Italian Mob Boss Arrested In Colombia Highlights Drug Ties Between Latin America and Europe

LOS ANGELES, CA - APRIL 29: Handcuffs are seen on the hands of a twenty-year old "Street Villains" gang member who was arrested by Los Angeles Police Department officers from the 77th Street division on April 29, 2012 in Los Angeles, California. The 77th Street division patrol the same neighborhood that truck driver Reginald Denny was nearly beaten to death by a group of black assailants at the intersection of Florence and Normandie Avenues. It?s been 20 years since the verdict was handed down in the Rodney King case that sparked infamous Los Angeles riots. (Photo by Kevork Djansezian/Getty Images) (2012 Getty Images)

The recent capture of one of Italy’s top mafia bosses in the Colombian city of Medellín highlights the growing ties between Latin America’s drug cartels and Italy’s notorious crime families.

After a three-year manhunt, 39-year old Domenico Trimboli was arrested in Medellín’s upscale Laureles neighborhood, where he had purportedly lived for three years with his partner and two children. Born in Argentina, Trimboli was the head of the ‘Ndrangheta –Italy's richest and most powerful criminal organization– and was one of Europe's 20 most wanted criminals.

If convicted on drug trafficking charges, Trimboli faces up to 12 years in prison once extradited back to Italy.

The ‘Ndrangheta capo “had a lot of money and this facilitated his peaceful stay in Colombia,” said Nicola Gratteri, an Italian prosecutor in the Calabria region where the ‘Ndrangheta maintains its base of operations.

The ‘Nhdrangheta is an organized crime family similar to the Sicilian mafia and it is estimated that  it earns between $30 billion and $50 billion annually, mostly from drug trafficking and pirated merchandise.

While not as infamous as the Cosa Nostra is in the United States, the ‘Ndrangheta – which operates through small, individual groups instead of the mafia’s pyramid structure – is arguably more important to Europe’s drug trade, as 80 percent of the cocaine entering the continent’s market comes through docks in Calabria, Italian officials estimated back in 2004.

The mafia is believed to have ties to both drug cartels in Colombia as well as with Mexico’s ultra-violent Zetas.

Ties between the ‘Nhdrangheta and the Mexican cartels date back a number of years. A 2008 joint operation by U.S., Italian, Mexican and Guatemalan authorities called “Project Reckoning” led to the arrest of 175 individuals on charges related to internal drug trafficking. Despite the seized cocaine being shipped from South America via New York, the Gulf and Zetas (then part of the same organization) were allegedly the key suppliers.

"The ties between the Zetas and the 'Ndrangheta are the most frequent example of Mexicans and Italians cooperating, even beyond 'Reckoning'," wrote Patrick Corcoran of the Latin American security website InSightCrime.org.

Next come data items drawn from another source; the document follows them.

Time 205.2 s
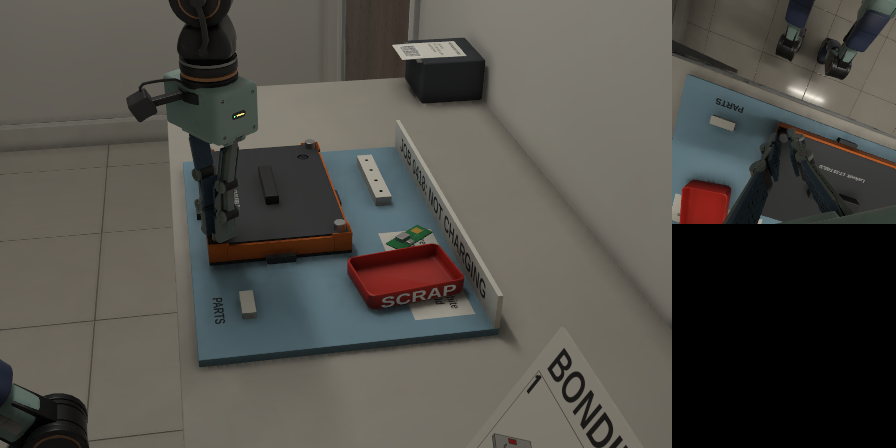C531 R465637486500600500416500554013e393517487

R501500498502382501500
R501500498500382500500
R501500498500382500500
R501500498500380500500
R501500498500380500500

The 'Ndrangheta and Colombian drug traffickers have worked together since the early 1990s, when the Italian group began to import cocaine from the Andean nation and set up a local network in the country. The cocaine is imported to Italy in one of two ways: either through Venezuela and the Atlantic sea route or in some cases taken to Guinea Bissau in Africa and then on to Europe.

The U.S. Drugs Enforcement Administration (DEA) suspects that the group's leader, Santo Sciopone, has been living in Colombia since 2000.

Europe has a growing taste for cocaine and the price of the drug has spiked in recent years. With a kilogram of cocaine estimated at over $63,000 in Italy, compared to the average price of between $28,000 and $38,000 in New York, the Colombian and Mexican cartels see Europe as a lucrative and untapped market.

The European cocaine demand, which has risen dramatically in the last decade, paired with burgeoning trafficking routes through West Africa and Europe, has allowed Italian organized crime groups to comfortably climb in bed with the Colombian and Mexican cartels.

"They’re involved in drug trafficking and they’re getting it from the bad guys down south,” Rusty Payne, a DEA spokesman told Fox News Latino.